The workers said they alerted the Brotherhood of Locomotive Engineers and Trainmen in fall 2009 that they were being paid at the old rate, which had been increased in a contract dated that Sept. 15.

Employees said their union representatives urged them not to file local claims or grievances against CSX, saying they’d approach the rail giant and settle the matter.

In January 2010, CSX told the plaintiffs they were not being paid the contracted rate because of “coding” and “profile” errors in the company’s computerized payroll system.

By Nov. 5, the 11 believe they were owed about $335,000.

On Nov. 5, according to the lawsuit filed this week in U.S. District Court in Johnstown, a union official “inexplicably executed an agreement with CSX” settling the matter for $134,000.

The deal reportedly cited unspecified “unique circumstances” in forfeiting the remaining $200,000.

A union official wrote an email on Nov. 9 saying, “This is the best we could do.”

Representatives for Florida-based CSX and for BLET, a division of the Teamsters, did not return calls Friday afternoon seeking comment on this case.

The workers said the union’s pay concession “is so far outside the range of reasonableness as to be irrational.”

Moreover, the locomotive engineers say, members were not treated equally in how the $134,000 was doled out.

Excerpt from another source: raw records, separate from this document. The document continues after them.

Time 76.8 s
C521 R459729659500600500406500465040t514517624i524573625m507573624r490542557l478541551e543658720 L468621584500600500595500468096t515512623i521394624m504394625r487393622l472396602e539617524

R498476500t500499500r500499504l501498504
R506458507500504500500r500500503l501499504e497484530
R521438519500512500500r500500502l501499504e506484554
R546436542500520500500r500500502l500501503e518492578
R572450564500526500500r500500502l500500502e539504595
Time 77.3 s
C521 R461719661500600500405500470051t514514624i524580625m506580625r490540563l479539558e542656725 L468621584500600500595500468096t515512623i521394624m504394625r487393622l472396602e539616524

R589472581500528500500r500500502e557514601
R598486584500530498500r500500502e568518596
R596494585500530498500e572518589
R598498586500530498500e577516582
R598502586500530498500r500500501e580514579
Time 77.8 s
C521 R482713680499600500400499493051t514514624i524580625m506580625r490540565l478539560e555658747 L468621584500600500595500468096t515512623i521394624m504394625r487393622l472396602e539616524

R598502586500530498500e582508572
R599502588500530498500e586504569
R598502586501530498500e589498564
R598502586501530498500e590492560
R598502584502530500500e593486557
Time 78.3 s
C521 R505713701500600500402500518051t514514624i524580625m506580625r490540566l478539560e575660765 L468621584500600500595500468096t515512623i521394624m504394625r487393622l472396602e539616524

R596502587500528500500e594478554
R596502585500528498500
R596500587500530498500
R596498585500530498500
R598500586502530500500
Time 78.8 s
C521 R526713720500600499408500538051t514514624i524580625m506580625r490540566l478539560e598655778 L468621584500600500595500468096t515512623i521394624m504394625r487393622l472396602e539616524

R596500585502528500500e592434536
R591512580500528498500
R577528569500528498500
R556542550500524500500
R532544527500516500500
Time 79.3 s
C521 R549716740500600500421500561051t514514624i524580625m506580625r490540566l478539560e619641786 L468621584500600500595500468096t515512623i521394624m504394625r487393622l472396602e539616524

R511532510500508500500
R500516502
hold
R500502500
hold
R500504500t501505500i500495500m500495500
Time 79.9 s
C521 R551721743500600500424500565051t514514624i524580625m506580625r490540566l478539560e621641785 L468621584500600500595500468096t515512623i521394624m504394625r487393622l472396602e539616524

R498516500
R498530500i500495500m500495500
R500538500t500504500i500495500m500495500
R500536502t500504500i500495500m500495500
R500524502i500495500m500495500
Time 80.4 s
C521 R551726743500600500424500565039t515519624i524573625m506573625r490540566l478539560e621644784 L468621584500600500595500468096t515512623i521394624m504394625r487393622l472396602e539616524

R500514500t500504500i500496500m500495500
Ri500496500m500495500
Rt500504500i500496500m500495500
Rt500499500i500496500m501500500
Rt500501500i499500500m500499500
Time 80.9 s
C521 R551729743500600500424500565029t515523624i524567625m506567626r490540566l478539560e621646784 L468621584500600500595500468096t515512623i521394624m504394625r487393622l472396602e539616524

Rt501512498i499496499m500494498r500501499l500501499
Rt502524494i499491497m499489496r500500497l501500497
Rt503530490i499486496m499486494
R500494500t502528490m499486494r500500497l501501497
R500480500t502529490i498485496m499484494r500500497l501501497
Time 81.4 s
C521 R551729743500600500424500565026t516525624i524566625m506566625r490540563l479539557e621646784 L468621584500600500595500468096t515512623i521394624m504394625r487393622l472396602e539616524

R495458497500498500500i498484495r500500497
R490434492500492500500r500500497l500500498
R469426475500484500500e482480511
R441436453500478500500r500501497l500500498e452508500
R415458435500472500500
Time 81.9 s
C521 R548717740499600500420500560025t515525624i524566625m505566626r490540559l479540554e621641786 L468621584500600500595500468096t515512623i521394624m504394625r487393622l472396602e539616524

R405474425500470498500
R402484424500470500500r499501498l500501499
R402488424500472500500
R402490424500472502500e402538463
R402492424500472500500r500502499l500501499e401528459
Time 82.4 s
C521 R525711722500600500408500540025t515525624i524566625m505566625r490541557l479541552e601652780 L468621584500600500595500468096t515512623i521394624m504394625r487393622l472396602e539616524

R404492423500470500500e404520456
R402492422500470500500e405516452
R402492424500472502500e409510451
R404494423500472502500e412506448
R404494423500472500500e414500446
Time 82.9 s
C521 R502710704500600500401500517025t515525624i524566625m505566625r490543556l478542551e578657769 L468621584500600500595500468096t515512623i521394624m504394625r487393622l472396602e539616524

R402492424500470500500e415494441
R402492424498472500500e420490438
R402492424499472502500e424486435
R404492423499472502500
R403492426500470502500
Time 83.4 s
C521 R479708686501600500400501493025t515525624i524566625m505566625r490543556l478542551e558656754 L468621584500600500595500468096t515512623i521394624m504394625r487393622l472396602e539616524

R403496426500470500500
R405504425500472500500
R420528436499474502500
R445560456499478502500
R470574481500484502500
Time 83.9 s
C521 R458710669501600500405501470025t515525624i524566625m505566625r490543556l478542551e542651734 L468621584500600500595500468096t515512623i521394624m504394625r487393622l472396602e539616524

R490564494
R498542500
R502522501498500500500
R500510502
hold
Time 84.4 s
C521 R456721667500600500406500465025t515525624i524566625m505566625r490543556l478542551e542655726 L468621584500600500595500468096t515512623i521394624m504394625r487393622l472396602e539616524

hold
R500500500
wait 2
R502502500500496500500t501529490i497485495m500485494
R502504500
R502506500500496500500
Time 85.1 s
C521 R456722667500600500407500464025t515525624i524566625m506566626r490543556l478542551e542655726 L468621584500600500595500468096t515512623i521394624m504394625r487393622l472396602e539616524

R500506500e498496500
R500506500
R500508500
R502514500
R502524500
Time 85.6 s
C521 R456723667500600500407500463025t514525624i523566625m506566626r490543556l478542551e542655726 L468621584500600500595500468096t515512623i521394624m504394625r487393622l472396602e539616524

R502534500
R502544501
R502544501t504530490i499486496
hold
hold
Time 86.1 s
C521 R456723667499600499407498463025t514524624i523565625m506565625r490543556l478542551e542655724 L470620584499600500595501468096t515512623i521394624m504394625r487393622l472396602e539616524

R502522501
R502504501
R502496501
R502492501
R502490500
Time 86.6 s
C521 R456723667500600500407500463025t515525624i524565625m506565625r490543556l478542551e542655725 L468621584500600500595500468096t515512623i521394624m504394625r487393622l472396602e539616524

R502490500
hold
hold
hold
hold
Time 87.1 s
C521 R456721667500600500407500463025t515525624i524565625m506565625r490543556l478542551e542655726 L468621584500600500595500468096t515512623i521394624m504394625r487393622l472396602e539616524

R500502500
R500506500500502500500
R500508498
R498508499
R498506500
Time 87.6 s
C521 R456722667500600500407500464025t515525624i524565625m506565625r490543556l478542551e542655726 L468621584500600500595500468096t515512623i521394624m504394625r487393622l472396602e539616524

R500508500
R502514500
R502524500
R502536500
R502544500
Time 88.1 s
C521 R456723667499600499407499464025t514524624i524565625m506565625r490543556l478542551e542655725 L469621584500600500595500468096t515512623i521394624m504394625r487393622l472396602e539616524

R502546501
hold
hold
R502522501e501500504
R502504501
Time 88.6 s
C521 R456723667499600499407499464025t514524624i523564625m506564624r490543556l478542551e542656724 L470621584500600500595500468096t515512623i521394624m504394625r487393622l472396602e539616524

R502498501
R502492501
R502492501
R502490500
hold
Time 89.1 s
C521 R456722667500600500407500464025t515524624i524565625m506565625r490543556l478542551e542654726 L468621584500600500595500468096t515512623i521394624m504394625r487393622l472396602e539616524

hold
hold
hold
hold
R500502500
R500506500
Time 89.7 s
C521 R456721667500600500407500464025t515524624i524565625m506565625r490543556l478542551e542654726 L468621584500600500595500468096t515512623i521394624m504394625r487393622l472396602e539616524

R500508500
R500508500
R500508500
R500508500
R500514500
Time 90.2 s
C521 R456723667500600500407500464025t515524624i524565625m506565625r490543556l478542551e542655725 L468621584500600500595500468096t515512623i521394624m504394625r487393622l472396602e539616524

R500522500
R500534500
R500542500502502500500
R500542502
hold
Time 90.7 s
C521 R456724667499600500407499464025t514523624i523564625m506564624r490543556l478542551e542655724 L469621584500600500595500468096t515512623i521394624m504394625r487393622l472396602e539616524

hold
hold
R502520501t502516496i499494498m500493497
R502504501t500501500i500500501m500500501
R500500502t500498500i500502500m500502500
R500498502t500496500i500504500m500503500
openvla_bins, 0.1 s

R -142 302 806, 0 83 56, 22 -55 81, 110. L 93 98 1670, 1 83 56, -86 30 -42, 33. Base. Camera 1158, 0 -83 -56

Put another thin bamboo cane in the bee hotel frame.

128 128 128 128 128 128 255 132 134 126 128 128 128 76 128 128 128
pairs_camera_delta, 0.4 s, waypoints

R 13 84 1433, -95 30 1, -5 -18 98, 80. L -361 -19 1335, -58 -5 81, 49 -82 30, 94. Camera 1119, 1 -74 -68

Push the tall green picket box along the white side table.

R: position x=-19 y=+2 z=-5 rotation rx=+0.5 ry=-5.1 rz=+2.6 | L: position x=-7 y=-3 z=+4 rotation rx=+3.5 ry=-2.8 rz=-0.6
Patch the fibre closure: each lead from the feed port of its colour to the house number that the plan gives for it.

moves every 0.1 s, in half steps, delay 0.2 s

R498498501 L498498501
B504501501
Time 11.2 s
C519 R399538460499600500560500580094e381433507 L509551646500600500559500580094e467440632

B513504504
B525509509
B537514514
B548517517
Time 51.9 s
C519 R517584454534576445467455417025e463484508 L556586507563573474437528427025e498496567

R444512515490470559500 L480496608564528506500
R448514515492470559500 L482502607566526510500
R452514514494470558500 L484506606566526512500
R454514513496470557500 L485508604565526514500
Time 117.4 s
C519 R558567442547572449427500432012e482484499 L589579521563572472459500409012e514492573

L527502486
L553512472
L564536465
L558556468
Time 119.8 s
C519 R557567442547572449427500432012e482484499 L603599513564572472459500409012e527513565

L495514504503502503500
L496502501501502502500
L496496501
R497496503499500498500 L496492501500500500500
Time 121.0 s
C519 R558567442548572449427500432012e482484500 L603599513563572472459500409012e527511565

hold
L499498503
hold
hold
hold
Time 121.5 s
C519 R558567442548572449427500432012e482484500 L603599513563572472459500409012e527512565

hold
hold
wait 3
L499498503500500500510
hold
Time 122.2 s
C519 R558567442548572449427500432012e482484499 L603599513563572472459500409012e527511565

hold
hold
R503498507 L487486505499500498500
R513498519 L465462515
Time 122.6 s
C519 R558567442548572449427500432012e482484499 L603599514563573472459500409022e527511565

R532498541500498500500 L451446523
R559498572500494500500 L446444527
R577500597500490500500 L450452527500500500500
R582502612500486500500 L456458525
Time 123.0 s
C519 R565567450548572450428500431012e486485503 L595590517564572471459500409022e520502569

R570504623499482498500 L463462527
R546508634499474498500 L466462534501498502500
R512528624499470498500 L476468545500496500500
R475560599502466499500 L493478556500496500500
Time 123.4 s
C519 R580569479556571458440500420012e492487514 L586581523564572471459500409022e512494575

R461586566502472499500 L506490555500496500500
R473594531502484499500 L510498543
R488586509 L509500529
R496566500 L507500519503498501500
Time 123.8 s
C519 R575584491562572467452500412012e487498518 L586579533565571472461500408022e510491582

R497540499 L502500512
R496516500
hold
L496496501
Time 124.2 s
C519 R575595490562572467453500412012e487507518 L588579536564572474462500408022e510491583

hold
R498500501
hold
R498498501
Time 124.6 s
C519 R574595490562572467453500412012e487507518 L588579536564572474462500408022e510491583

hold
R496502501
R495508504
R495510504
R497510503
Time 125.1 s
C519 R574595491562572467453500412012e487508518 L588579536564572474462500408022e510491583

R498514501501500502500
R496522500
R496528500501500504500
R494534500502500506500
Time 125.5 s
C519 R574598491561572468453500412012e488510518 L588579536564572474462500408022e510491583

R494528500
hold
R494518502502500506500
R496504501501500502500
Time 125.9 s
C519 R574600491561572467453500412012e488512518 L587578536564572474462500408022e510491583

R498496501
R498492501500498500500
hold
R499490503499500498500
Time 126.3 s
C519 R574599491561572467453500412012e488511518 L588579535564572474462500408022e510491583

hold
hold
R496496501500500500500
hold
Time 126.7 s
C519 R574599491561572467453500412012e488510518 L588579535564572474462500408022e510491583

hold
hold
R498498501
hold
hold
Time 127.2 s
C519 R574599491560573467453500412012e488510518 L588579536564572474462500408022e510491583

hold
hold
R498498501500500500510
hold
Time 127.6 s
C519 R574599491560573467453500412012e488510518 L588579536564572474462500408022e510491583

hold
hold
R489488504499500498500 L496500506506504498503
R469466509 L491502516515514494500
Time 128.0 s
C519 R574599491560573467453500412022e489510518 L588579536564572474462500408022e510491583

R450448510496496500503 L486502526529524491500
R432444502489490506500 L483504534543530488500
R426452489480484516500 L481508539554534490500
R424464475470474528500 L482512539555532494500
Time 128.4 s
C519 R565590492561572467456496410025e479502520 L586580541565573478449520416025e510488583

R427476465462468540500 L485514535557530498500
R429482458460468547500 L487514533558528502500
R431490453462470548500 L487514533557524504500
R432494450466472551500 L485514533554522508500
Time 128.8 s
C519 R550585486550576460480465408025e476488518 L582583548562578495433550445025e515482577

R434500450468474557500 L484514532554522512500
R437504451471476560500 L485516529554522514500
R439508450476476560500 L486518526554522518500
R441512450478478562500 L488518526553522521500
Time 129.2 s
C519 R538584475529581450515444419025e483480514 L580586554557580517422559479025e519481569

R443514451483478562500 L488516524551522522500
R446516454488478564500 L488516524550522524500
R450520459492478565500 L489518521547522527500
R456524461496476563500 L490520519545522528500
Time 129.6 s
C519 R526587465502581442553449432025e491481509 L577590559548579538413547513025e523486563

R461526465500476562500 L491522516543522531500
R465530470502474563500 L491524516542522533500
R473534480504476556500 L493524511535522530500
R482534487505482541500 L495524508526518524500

Plaintiffs from the region, including what they say they’re still owed, include Joe J. Abramowich Jr., Stoystown, $11,000; James F. Cheek, Donegal area, $24,000; George Friedline, Somerset, $13,000; and Harold

R. Leonard, Normalville, $20,000.

Two others are from Scottdale and the remaining five are from Connellsville.

The workers are suing under the federal Railway Labor Act and the matter has been sent to Alternative Dispute Resolution.

If the case can’t be settled on this more informal basis, it could head to trial.

CSX spokesman Bob Sullivan said the company would have no comment on the ongoing litigation.